Stesse conclusioni da parte di Elodie, barista del bar cooperativa del posto, il Court Circuit:

    "P., il nonno della famiglia, viene a trovarci, ordina il suo caffè e cerca di parlare con noi. Ma se non ci capiamo molto. è difficile avere uno scambio."

Il bar cooperativo situato al centro di questo isolato, ha anche dovuto imparare a far coabitare la sua clientela con i Rom regolarmente presenti in piazza, dove si trova la sua terrazza.

    "C'è una forte precarietà e molta inattività. E' dura la vita, soprattutto per i più giovani che si annoiano. Vengono a giocare in piazza, senza prestare attenzione ai clienti. Così non è facile convivere."

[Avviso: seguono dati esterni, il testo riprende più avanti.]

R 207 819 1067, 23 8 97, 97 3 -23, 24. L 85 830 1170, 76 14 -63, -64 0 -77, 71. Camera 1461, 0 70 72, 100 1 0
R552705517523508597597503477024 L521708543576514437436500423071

Corinne Iehl abita nel quartiere e fa parte dell'associazione Cré'Avenir che partecipa al tavolo degli abitanti, Sfuma ulteriormente il quadro:

    "Dire che i Rom sono integrati, è un po' eccessivo, anche se si è familiarizzato con molte famiglie. E' complicata. Sono alla sbando, sopravvivono alla giornata. Spesso ci sono tensioni tra le differentii famiglie. Sono tollerati, accettati. Di converso, ci sono forme di carità."

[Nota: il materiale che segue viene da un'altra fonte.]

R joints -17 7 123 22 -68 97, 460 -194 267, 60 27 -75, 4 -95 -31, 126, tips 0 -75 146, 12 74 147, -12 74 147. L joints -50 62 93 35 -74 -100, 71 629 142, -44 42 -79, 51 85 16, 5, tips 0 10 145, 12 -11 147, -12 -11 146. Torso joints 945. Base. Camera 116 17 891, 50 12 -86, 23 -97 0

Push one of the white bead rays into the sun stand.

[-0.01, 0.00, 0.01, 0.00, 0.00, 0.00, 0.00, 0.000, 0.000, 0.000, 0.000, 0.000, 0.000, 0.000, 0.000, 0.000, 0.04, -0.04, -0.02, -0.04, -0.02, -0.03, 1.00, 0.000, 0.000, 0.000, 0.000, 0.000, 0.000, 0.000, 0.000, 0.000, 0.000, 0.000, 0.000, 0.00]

Lo spazio al centro dell''îlot Mazagran accoglie numerose feste e il gazebo del bar cooperativo. Crédit : Leïla Piazza

Lotta contro "l'imborghesimento"

In questa parte del quartiere è forte la paura della perdita delle sue specifiche sociali. A primavera 2011, il comune di Lione ha riproposto un progetto di rinnovamento urbano del quartiere. Tenuto conto della sua alta densità associativa, gli eletti hanno immediatamente contattato i residenti. Sin dall'inizio, molti abitanti ed associazioni si sono attivamente coinvolti nella concertazione, particolarmente in seno al collettivo Mobilizagran. Soprattutto con una rivendicazione: la resistenza alla gentrificazione, cioè l'imborghesimento della zona:

    "Sin dall'inizio della concertazione, gli abitanti e le associazioni hanno detto di voler mantenere la mixité sociale. C'è paura della gentrificazione, che sta già prendendo piede," analizza Corinne Iehl di Cré'Avenir.

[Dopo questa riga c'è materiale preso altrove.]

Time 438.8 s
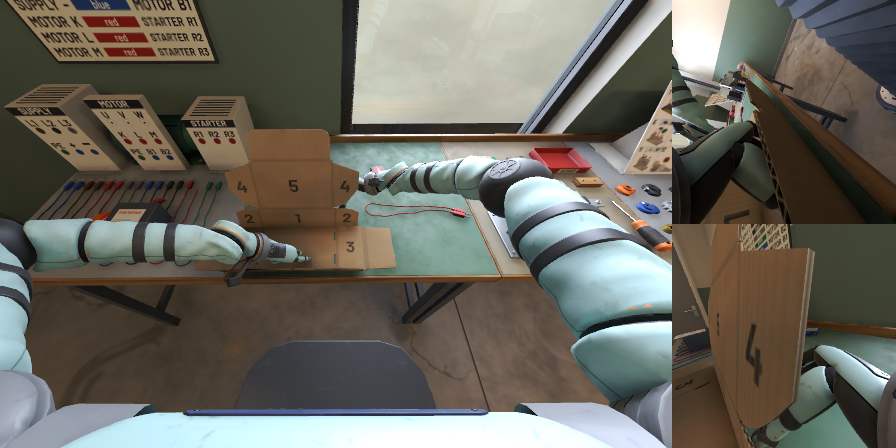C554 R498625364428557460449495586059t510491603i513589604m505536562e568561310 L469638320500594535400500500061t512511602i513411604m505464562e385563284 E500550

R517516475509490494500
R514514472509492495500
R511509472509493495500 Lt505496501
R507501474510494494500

Perciò la partenza dei Rom dal quartiere significherebbe, secondo diversi abitanti, l'inizio della scomparsa della mixité sociale. Un argomento subito me3sso in avanti nella petizione degli abitanti agli eletti di Lione:

    "Noi, abitanti ed associazioni riuniti dell'îlot Mazagran (Lyon 7e), siamo stati messi a conoscenza della situazione a riguardo il rialloggio delle famiglie rom del quartiere. [...] Non vogliamo assolutamente vedere il quartiere gentrifichizzato con, conseguentemente, l'impennata dei prezzi degli immobili e l'esclusione delle  persone in situazione di estrema precarietà. Non possiamo accettare che il rinnovamento del quartiere avvenga al prezzo della rimozione di famiglie già in situazione di esclusione sociale."

I firmatari chiedono quindi che "le famiglie siano rialloggiate nel quartiere, come (secondo la petizione) aveva promesso Grande-Lione." Contattata, la Grande-Lione replica che la questione (degli sgomberi di alloggi occupati) è di competenza della prefettura.

La questione della risistemazione si pone anche per una famiglia rom rialloggiata da Habitat et Humanisme in un immobile destinato alla distruzione (nel quadro del rinnovamento urbano) e a cui l'associazione ha promesso il trasferimento. Ma per ora alla coppia di nonni è stato proposto solo uno studio a Villeurbanne.

    "Preferirei restare qui, suggerisce in francese incerto Léontina, la decana della famiglia P. Sono in quartiere da 8 anni. Uno dei miei nipoti va alla scuola Gilbert Dru. E con la gente va bene. C'è chi viene a bere il caffè. E poi ci portano vestiti, mobili o da mangiare."